Demorado

No me acuerdo ya de cuantos años tenía y tampoco sé exactamente en que lugar del Meta estábamos en esas vacaciones, pero recuerdo que nos detuvimos en un lugar donde una gente con palas trabajaba junto a unas montañitas de hoja de coca. Era un viaje sin ninguna planificación, un viaje desbaratado como el Toyota de mi papá, en el que él estaba más ocupado en conversar y en tomar cerveza que en los asuntos prácticos y aburridores que conlleva viajar con dos niños. Apostaría que mi hermano y yo pasamos en esas vacaciones muchos días seguidos con exactamente la misma ropa sin que mi papá se percatara. Es posible que haya sido en esas vacaciones también cuando pasamos por Mapiripán, pueblo que se convertiría algunos años mas tarde en el escenario de una famosa masacre de las AUC. Recuerdo que vi un letrero vertical en una droguería: “MAPIRIPAN”, y me lamenté interiormente de que el nombre del pueblo no terminará en M, lo que lo hubiera hecho palíndrome.

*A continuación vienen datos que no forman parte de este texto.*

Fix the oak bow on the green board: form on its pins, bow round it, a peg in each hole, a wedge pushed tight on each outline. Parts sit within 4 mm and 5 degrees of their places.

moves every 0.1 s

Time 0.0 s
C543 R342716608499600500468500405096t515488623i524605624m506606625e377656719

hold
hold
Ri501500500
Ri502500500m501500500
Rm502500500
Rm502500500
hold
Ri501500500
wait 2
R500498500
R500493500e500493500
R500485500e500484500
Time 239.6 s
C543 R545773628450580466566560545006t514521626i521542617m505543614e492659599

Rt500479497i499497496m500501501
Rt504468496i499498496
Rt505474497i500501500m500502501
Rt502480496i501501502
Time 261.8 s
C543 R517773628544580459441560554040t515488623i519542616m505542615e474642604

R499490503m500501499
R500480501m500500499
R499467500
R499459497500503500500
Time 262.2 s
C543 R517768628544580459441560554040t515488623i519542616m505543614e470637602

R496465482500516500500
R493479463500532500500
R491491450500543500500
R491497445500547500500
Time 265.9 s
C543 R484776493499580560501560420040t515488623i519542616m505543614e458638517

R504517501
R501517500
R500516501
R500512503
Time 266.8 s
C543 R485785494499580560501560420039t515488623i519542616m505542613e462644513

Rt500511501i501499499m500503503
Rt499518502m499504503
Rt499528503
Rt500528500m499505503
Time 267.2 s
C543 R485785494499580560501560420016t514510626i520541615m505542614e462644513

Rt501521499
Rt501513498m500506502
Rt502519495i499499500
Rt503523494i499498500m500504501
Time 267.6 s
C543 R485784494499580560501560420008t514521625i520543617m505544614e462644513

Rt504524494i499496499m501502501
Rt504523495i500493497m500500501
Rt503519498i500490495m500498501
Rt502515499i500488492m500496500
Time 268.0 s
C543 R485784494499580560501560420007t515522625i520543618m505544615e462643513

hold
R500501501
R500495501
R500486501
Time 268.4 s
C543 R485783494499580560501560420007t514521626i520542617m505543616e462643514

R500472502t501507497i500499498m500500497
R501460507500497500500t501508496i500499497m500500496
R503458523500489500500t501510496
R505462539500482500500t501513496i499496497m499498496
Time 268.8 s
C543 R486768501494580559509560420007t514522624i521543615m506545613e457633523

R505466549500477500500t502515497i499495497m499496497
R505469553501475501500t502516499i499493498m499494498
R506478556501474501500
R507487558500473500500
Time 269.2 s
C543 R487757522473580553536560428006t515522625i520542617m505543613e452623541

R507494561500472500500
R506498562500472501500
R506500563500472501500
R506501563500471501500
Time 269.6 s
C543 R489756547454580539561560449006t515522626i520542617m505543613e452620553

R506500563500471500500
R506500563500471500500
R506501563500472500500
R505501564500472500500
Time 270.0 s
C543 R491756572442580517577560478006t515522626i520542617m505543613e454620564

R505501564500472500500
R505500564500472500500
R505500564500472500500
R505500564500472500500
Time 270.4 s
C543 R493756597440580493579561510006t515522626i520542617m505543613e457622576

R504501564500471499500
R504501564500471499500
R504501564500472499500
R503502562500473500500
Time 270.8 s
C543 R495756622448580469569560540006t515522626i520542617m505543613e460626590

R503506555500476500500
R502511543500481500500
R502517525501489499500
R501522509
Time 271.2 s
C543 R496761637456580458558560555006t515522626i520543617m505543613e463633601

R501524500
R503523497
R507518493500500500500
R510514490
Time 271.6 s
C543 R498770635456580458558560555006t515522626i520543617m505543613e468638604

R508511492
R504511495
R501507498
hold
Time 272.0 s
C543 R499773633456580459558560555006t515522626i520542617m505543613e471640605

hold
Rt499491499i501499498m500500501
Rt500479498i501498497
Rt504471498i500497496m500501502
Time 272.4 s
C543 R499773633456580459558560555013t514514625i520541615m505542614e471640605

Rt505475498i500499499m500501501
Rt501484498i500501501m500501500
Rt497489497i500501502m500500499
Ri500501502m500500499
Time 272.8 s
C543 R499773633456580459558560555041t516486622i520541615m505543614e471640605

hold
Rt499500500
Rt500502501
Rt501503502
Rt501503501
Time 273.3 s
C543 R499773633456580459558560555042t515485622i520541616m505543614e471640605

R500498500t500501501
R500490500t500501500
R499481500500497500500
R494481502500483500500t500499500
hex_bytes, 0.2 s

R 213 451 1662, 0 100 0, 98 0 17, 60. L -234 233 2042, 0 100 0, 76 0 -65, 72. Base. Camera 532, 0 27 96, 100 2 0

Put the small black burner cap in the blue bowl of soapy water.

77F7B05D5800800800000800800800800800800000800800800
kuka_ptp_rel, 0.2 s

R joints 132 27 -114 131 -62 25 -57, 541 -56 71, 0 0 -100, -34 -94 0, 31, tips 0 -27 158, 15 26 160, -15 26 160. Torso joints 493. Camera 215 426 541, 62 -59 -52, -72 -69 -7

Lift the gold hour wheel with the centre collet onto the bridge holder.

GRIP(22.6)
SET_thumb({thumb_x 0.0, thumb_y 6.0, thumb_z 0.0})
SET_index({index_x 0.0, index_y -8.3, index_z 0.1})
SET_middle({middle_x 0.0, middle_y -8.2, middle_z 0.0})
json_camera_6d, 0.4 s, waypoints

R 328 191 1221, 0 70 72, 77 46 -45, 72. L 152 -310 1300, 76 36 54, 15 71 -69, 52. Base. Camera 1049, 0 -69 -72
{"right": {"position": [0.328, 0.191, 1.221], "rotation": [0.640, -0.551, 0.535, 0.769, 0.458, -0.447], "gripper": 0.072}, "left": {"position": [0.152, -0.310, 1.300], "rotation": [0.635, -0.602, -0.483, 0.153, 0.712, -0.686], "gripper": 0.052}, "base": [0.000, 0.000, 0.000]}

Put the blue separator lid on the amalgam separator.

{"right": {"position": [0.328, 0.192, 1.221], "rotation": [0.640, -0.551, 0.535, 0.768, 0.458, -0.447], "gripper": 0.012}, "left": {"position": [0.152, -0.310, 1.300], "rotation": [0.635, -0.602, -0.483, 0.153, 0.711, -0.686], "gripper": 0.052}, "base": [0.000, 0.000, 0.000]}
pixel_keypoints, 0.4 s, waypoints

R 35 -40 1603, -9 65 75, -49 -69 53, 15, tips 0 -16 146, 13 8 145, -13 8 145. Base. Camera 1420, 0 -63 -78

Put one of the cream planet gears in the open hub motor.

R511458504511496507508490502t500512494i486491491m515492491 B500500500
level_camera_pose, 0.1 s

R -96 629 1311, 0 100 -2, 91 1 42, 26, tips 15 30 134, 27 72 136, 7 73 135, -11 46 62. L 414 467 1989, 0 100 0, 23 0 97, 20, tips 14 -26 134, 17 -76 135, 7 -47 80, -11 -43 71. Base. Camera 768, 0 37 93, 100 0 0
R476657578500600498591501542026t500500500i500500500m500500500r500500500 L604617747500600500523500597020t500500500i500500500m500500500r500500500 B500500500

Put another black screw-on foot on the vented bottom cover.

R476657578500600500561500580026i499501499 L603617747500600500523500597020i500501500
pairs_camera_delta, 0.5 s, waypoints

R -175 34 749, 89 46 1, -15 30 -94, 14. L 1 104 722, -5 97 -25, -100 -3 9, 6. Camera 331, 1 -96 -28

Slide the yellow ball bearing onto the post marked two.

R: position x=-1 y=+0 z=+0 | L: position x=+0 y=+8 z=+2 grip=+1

Fue en ese viaje en el que en algún momento pasamos, no sé por qué, unos cuantos días en una ranchería precaria donde no había nada que hacer para un niño salvo dedicarse a la observación de unas hormigas monstruosas que se comían cuanto infeliz bicho se les pusiera al lado.

Una mañana me desperté y en el rancho ya otras personas estaban por ahí despiertas, tomando tinto. Estaba mi papá y un tipo que no se quien era, probablemente algún habitante circunstancial de ese caserío. Mientras conversaba con mi papá, el tipo en cuestión agarró desprevenidamente uno de mis zapatos del suelo y lo sacudió (una de las consignas en ese lugar salido de “La vorágine” era revisar los zapatos por la mañana antes de calzarlos, en caso de que en ellos algo hubiese decidido hacer su nido durante la noche). Fue ahí cuando vimos salir del zapato un ciempiés enorme que inmediatamente huyó del lugar, buscando alguna rendija en el suelo. Impresionado, durante el resto del viaje nunca se me olvidó el asunto de revisar los zapatos. Tampoco he vuelto a ver un ciempiés igual de grande en toda la vida.

Como 25 años mas tarde estaba caminando al trabajo, en Montreal, pensando en cosas que no tenían nada que ver con zapatos ni ciempieces ni llanos orientales ni nada, cuando no sé de donde la verdad se reveló en mi mente, nitida: obviamente el que el tipo hubiera sacudido mi zapato no había sido un hecho fortuito, tuvo que haber sido él mismo el que puso el ciempiés en mi zapato de antemano, antes de que yo me despertará. Una farsa con fines pedagógicos.

A veces me demoro un rato en conectar los puntos.